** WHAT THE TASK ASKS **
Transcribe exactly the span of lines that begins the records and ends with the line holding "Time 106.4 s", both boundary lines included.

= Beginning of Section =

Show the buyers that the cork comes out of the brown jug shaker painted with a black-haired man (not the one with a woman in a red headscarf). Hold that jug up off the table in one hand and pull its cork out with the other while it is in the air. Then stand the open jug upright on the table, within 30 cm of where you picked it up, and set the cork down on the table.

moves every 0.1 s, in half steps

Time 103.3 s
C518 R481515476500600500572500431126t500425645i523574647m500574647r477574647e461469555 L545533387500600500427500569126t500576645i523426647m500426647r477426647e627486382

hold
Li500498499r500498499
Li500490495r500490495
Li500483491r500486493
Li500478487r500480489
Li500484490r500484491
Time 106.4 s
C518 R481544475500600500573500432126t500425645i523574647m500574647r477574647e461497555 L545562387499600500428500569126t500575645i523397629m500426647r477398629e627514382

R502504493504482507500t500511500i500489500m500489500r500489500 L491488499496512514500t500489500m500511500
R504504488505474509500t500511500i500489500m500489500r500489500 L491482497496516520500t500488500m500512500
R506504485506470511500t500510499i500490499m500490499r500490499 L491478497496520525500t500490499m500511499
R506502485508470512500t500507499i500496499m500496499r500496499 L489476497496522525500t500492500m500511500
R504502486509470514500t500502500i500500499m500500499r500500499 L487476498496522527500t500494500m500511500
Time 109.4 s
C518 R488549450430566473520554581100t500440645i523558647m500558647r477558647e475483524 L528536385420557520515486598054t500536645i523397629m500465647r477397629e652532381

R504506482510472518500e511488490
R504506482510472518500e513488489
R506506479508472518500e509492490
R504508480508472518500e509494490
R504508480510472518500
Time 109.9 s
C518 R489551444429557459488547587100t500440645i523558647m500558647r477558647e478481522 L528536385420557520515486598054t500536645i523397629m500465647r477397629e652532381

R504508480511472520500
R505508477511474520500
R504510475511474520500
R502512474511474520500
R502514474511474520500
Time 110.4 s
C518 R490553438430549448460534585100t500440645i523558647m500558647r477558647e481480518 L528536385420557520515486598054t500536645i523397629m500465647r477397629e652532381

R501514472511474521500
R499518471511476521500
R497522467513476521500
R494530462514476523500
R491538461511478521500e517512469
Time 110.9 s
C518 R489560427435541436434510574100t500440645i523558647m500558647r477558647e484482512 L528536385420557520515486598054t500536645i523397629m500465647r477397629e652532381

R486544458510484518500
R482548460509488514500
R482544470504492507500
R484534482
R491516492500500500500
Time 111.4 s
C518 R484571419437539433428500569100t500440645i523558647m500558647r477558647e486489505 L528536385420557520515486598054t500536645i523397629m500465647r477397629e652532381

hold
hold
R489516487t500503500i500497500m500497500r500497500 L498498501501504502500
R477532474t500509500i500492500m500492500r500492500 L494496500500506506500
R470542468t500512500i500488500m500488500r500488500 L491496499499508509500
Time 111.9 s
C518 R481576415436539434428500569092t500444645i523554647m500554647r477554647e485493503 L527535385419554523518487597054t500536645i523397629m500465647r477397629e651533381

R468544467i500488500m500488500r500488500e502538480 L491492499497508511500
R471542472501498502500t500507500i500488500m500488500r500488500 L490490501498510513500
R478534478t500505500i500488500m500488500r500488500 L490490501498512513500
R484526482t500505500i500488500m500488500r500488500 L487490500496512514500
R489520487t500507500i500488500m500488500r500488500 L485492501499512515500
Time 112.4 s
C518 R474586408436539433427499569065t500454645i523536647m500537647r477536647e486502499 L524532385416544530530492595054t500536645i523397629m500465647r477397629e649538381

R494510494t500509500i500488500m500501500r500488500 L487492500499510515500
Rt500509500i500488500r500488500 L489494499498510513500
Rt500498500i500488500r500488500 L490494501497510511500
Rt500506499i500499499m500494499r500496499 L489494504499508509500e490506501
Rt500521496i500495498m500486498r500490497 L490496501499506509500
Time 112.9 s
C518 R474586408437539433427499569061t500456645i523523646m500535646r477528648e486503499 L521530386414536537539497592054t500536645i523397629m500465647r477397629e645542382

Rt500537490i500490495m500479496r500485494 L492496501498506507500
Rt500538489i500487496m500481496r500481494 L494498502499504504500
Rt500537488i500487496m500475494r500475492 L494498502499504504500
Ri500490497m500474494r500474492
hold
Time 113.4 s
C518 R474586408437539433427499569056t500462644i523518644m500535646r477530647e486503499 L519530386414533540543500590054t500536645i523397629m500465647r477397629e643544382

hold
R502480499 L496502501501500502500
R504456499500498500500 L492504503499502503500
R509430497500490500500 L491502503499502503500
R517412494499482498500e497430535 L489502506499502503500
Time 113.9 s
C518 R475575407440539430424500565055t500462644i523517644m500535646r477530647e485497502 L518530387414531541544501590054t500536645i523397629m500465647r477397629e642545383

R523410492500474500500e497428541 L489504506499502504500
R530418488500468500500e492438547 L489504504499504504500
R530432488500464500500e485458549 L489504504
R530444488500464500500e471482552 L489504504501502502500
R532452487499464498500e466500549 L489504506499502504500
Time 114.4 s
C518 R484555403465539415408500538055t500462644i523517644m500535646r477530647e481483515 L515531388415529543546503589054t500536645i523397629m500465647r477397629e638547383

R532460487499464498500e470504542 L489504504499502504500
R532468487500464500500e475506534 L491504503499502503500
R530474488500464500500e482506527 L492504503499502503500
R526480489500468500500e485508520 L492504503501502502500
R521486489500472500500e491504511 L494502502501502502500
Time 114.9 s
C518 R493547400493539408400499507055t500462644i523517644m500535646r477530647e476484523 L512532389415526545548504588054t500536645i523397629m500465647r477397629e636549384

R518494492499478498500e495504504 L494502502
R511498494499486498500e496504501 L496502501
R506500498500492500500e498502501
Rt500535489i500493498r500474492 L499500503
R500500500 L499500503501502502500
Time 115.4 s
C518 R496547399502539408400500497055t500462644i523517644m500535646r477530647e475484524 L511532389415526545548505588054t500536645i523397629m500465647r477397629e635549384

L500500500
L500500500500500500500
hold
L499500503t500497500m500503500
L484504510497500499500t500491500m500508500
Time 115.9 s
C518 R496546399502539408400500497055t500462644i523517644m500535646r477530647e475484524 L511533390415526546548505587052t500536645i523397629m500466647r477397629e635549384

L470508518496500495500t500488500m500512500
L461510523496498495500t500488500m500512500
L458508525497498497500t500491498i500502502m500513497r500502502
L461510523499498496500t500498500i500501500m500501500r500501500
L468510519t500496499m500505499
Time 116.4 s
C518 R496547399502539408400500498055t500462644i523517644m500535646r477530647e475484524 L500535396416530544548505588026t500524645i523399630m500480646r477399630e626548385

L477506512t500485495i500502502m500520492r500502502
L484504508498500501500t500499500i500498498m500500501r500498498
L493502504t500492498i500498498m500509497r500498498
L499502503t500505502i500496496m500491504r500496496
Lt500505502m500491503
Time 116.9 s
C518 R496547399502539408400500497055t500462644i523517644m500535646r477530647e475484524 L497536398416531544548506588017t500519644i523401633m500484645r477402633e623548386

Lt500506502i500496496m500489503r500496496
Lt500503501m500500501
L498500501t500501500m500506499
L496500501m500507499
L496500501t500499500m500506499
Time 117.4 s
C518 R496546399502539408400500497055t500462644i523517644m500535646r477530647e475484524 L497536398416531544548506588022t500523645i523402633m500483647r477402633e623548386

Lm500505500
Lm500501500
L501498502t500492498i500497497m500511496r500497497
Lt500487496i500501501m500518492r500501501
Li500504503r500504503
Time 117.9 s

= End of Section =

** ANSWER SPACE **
Show the buyers that the cork comes out of the brown jug shaker painted with a black-haired man (not the one with a woman in a red headscarf). Hold that jug up off the table in one hand and pull its cork out with the other while it is in the air. Then stand the open jug upright on the table, within 30 cm of where you picked it up, and set the cork down on the table.

moves every 0.1 s, in half steps

Time 103.3 s
C518 R481515476500600500572500431126t500425645i523574647m500574647r477574647e461469555 L545533387500600500427500569126t500576645i523426647m500426647r477426647e627486382

hold
Li500498499r500498499
Li500490495r500490495
Li500483491r500486493
Li500478487r500480489
Li500484490r500484491
Time 106.4 s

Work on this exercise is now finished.